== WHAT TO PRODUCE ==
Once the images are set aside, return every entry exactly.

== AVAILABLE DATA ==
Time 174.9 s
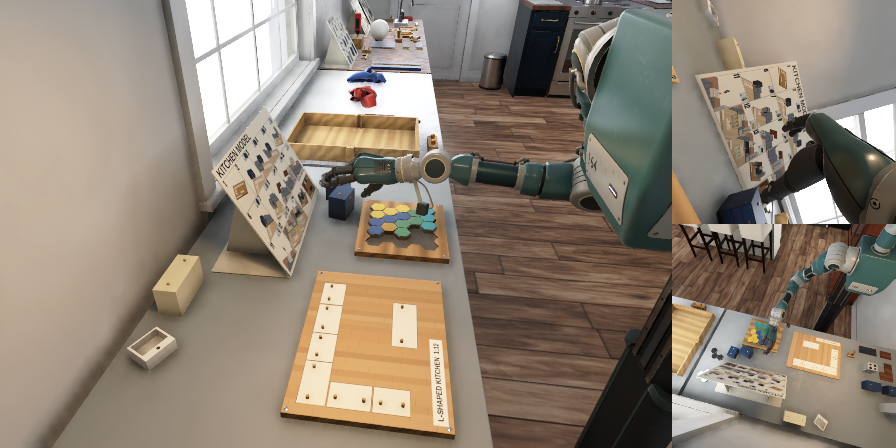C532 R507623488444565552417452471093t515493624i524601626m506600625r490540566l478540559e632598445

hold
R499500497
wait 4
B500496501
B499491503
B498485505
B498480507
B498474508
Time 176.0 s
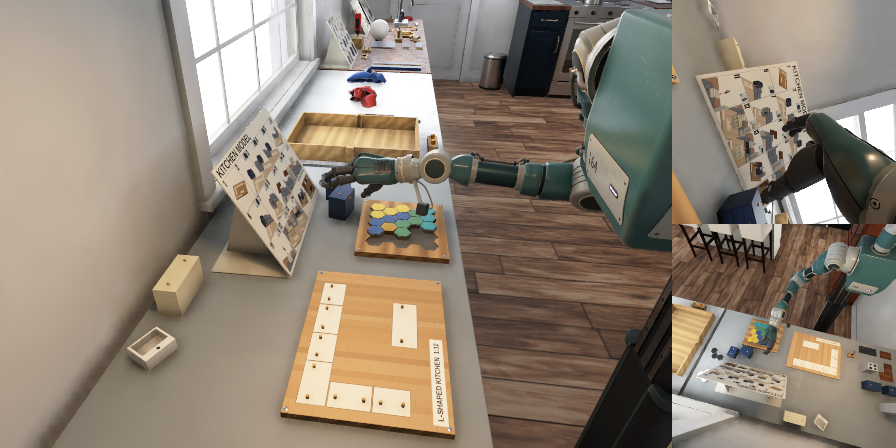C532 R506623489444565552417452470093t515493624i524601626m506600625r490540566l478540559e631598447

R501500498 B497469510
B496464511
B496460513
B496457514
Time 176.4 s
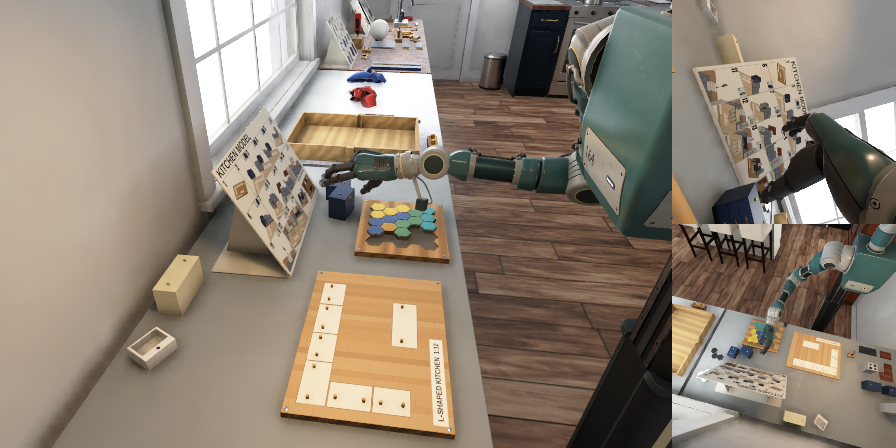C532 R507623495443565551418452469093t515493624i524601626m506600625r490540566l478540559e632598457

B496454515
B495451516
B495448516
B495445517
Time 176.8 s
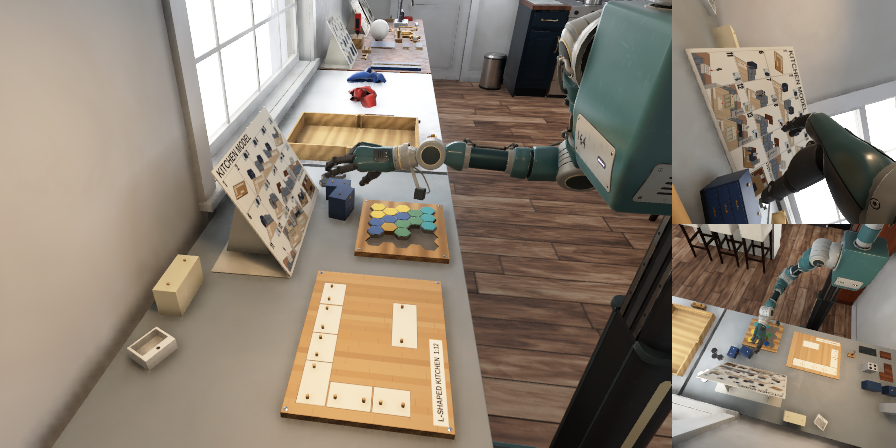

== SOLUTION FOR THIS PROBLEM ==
Time 174.9 s
C532 R507623488444565552417452471093t515493624i524601626m506600625r490540566l478540559e632598445

hold
R499500497
wait 4
B500496501
B499491503
B498485505
B498480507
B498474508
Time 176.0 s
C532 R506623489444565552417452470093t515493624i524601626m506600625r490540566l478540559e631598447

R501500498 B497469510
B496464511
B496460513
B496457514
Time 176.4 s
C532 R507623495443565551418452469093t515493624i524601626m506600625r490540566l478540559e632598457

B496454515
B495451516
B495448516
B495445517
Time 176.8 s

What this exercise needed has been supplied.